Sunday, September 24, 2006

Ill.

The students have returned, dragging knuckles and viruses in their wake, plus the peculiar odour of stale biscuits, BO, and neglected body that only teenage British bodies have. Of course, everyone's started to go off work ill. I have contracted the first cold of the year - actually, I'm glad in a perverse way, as it means I'll be unlikely to contract another for at least a few months.

Wednesday, September 20, 2006

Watch Out! Watch Out! There's a (mad bombing Jihadi extremist bloke) bogeyman about!

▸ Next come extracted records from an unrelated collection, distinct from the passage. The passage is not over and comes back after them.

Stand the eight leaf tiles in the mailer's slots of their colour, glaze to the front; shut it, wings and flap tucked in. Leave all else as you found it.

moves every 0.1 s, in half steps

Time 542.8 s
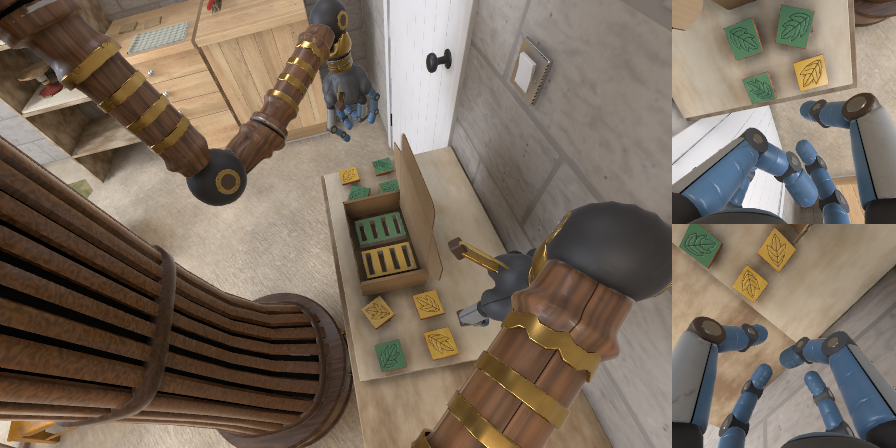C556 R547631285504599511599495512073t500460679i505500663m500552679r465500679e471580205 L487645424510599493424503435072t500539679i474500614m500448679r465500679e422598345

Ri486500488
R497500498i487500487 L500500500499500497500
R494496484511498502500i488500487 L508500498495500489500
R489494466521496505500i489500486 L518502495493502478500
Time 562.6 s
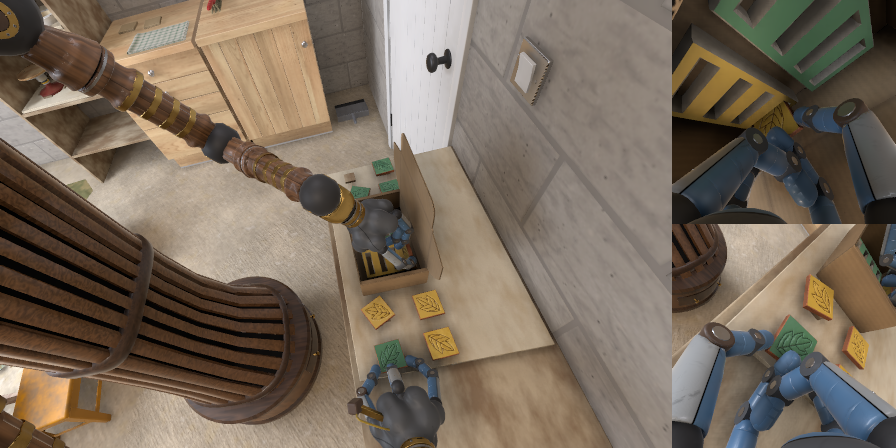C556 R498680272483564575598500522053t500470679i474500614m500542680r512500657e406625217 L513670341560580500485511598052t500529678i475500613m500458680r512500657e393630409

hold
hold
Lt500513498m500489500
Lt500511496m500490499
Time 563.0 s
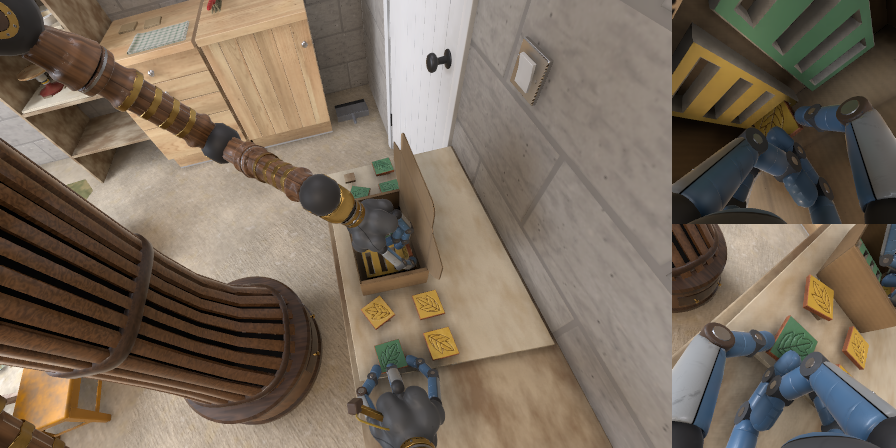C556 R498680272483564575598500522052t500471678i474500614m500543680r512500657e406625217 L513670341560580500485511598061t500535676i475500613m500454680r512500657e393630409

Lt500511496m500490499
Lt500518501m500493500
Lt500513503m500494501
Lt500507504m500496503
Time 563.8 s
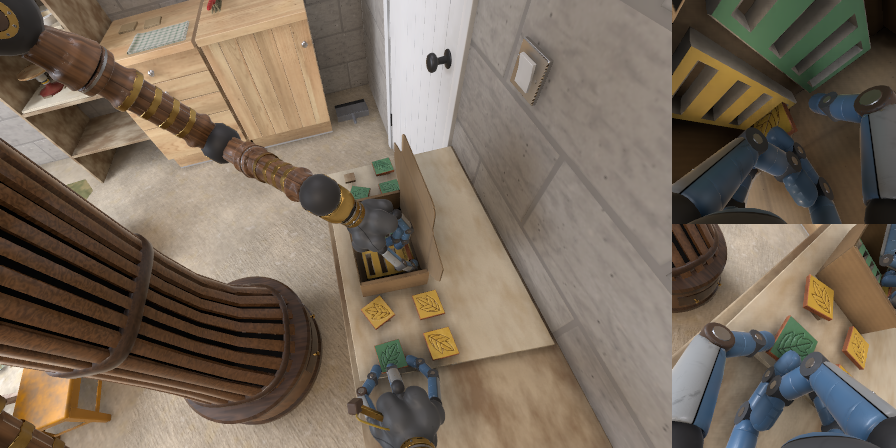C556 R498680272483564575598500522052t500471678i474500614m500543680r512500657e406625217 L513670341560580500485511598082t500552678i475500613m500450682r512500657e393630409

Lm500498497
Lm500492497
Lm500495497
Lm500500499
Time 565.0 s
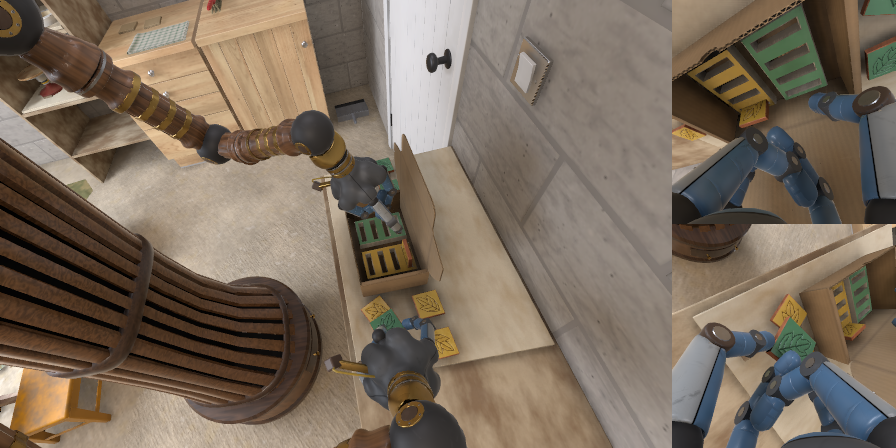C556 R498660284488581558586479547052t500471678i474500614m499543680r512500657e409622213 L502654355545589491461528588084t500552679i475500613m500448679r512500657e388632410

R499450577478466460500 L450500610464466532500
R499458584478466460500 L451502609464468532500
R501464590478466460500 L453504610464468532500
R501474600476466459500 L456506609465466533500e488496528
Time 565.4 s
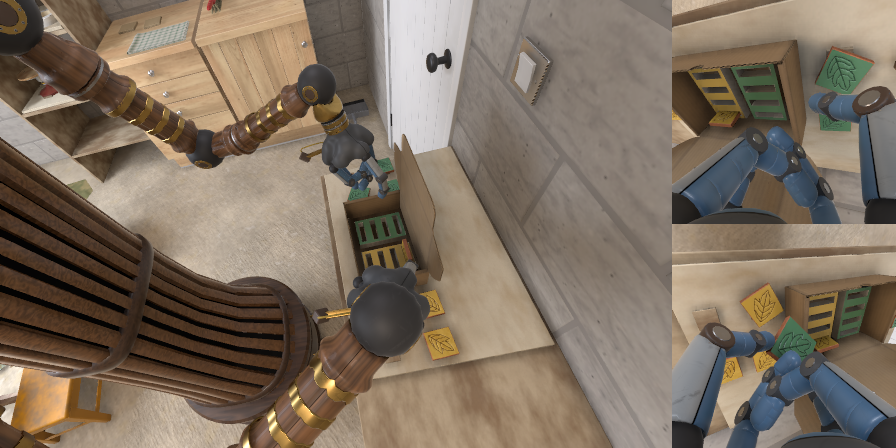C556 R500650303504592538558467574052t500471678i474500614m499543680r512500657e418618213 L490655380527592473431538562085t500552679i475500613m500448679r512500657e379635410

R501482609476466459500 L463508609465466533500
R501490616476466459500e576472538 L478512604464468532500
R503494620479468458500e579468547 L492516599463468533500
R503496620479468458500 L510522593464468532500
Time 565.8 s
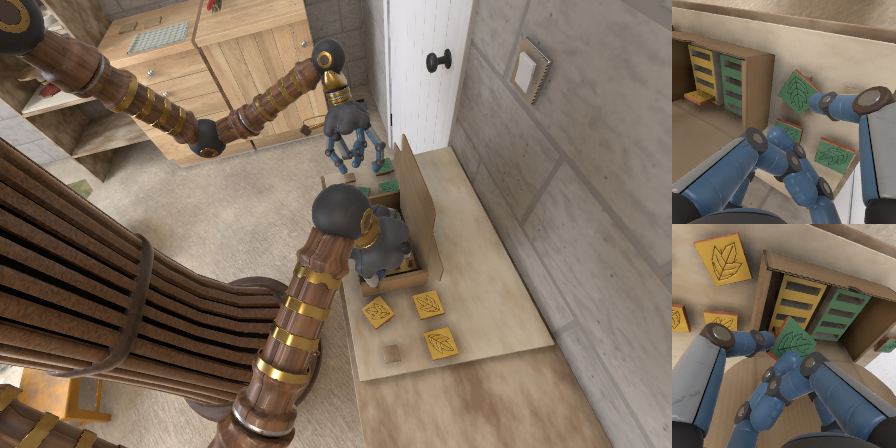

...or not, as the case may be.
For the love of God, or however you wish to name your creator, what the Hell is John Reid on? His speech and the subsequent heckling are the last thing needed right now. How idiotic:
"These fanatics are looking to groom and brainwash children, including your children, for suicide bombings, grooming them to kill themselves in order to murder others."
Sorry, but this is just another, new variant on the Scary Bogeyman line. You could take this bit from his speech, amend it slightly, and apply it to paedophiles, catholic priests, members of any given cult or opposition political party, or indeed anyone who just happens to look a bit weird, and to pretty much any given epoch in history. After all, the Romans said pretty much the same of the early Christians.
So, how do you look out for a neophyte Islamist fanatic? Apparently, the signs include dropping out of studies, changes in appearance, and hanging out with new friends. Well, that's more or less every single teenager in the UK packed off th Guantanamo Bay, then. I dare say that'd please the average Daily Mail reader.
It is, to put it mildly, deeply irksome to see political leaders who are supposed to know better spout idiotic garbage about subjects on which they are poorly informed. The same, by the way, goes for certain leaders of organised religion. Holy Joe's apparently bumbling lecture, quoting from a medieval Byzantine emporer, helped to push back Christian-Muslim relations by at least a decade, and looks incresingly like a deliberate ploy by a man more than well-crafted in the arts of Vatican sophistry.
As I have mentioned before in this blog, I would far rather see a priestless God than all these Godless priests; That would save us all the collossal fuckups we endure from people who assume their view of the world is infallible, and all other comments are anathema. Have you ever met a faultless person?
Thought not.

Wednesday, September 06, 2006

All hands to the pumps!

It's a very busy week - enrolments and queries rolling in, queues of sullen-looking teenagers loitering in the corridors, the sudden smell of old biscuits that appears at this time of the year, people flapping around with bits of paper to no apparent purpose, a small mountain of work appearing on my desk, to stay there ignored till I can safely file it away in the recycling bin at the end of the year - and so, not much time to blog with impunity. I must also say that there is a hiatus in my thinking process at present. I have stuff to say, I just can't seem to squeeze it out.

Monday, September 04, 2006

Genius?

Took part in the BBC's Test The Nation quiz on saturday - got only 6 wrong, putting my I.Q. at over 146. Apparently. So if I'm so clever, how come I earn bugger all?